Sudden Cardiac Arrest Panel

Sudden cardiac arrest (SCA) is a disorder in which the sudden cessation of cardiac activity leads to hemodynamic collapse. SCA happens quickly with little warning. Rapid treatment with a defibrillator can be lifesaving. SCA contributes significantly to morbidity and mortality in the general population (Mozaffarian et al. 2015). Most SCA cases (70-80%) are attributed to coronary heart disease (CHD); 10-15% are associated with nonischemic cardiomyopathy disease; approximately 5% are caused by arrhythmic disorders with no heart structural defects (Chugh et al. 2008). Identification of genetic factors associated with SCA contributes to the diagnosis, risk stratification and prevention (Refaat et al. 2015).

Genetic studies in affected families have indicated that inherited cardiac disorders are associated with sudden cardiac arrest (Noseworthy et al. 2008). These disorders involve structural cardiac disease (hypertrophic cardiomyopathy, dilated cardiomyopathy, and arrhythmogenic cardiomyopathy) and arrhythmogenic syndromes without structural abnormalities (such as long QT syndrome and Brugada syndrome) (Bezzina et al. 2015). Sudden cardiac arrest is a group of heterogenic disorders and can be autosomal dominant (AD), autosomal recessive (AR), or both. The majority of cardiac-related genes in this panel are associated with autosomal dominant disorders. The CASQ2 gene is associated with autosomal recessive cardiac-related disorders. The DSC2, DSP, JUP, KCNE1, KCNQ1, LMNA, TNNI3, and TTN genes are associated with autosomal dominant and recessive disorders (OMIM; Human Gene Mutation Database). See individual gene test descriptions for information on molecular biology of gene products.

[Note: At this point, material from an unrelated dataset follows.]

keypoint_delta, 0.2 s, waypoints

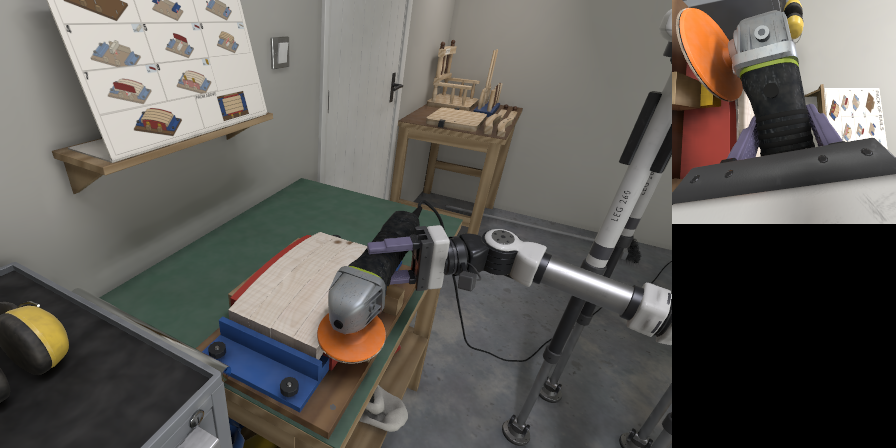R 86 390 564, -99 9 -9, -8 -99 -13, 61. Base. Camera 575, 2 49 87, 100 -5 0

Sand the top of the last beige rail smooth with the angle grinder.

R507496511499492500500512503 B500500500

Pathogenic variants may be detected in 10~30% of cases, depending on clinical setting, family history and associated cardiac disorder phenotype (Hertz et al. 2015; McGorrian et al. 2013).

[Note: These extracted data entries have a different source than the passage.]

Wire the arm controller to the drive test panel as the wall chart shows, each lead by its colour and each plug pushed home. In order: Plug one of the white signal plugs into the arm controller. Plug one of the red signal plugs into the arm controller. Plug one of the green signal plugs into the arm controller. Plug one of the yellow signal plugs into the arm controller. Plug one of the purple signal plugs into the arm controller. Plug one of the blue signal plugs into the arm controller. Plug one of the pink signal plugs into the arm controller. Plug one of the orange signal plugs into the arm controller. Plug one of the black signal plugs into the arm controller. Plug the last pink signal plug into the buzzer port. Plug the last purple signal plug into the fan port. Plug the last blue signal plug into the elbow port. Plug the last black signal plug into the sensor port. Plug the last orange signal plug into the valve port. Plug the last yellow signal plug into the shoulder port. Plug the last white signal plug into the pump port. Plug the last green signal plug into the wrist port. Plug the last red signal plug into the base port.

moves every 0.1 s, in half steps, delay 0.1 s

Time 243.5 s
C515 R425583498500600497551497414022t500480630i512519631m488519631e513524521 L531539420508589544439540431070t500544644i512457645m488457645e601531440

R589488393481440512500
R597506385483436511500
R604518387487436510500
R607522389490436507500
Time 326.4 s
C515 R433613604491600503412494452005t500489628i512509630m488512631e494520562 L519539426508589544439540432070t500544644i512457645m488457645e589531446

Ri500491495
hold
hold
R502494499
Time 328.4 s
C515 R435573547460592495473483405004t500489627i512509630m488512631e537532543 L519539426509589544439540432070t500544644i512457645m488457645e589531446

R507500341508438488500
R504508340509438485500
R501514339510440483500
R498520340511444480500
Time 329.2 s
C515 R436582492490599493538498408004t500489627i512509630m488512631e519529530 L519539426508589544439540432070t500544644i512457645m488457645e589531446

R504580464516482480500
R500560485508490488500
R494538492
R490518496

Gross deletions or duplications have been reported in CACNB2, CAV3, DES, DSP, GPD1L, KCNH2, KCNJ2, KCNQ1, RYR2 and SCN5A as individual cases (Human Gene Mutation Database).

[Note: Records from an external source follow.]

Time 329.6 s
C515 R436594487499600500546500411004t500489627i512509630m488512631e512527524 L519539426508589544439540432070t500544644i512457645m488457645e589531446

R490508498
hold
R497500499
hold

This test is performed using Next-Gen sequencing with additional Sanger sequencing as necessary.

This panel typically provides 99.5% coverage of all coding exons of the genes plus 10 bases of flanking noncoding DNA in all available transcripts along with other non-coding regions in which pathogenic variants have been identified at PreventionGenetics or reported elsewhere. We define coverage as ≥20X NGS reads or Sanger sequencing. PGnome panels typically provide slightly increased coverage over the PGxome equivalent. PGnome sequencing panels have the added benefit of additional analysis and reporting of deep intronic regions (where applicable).

Dependent on the sequencing backbone selected for this testing, discounted reflex testing to any other similar backbone-based test is available (i.e., PGxome panel to whole PGxome; PGnome panel to whole PGnome).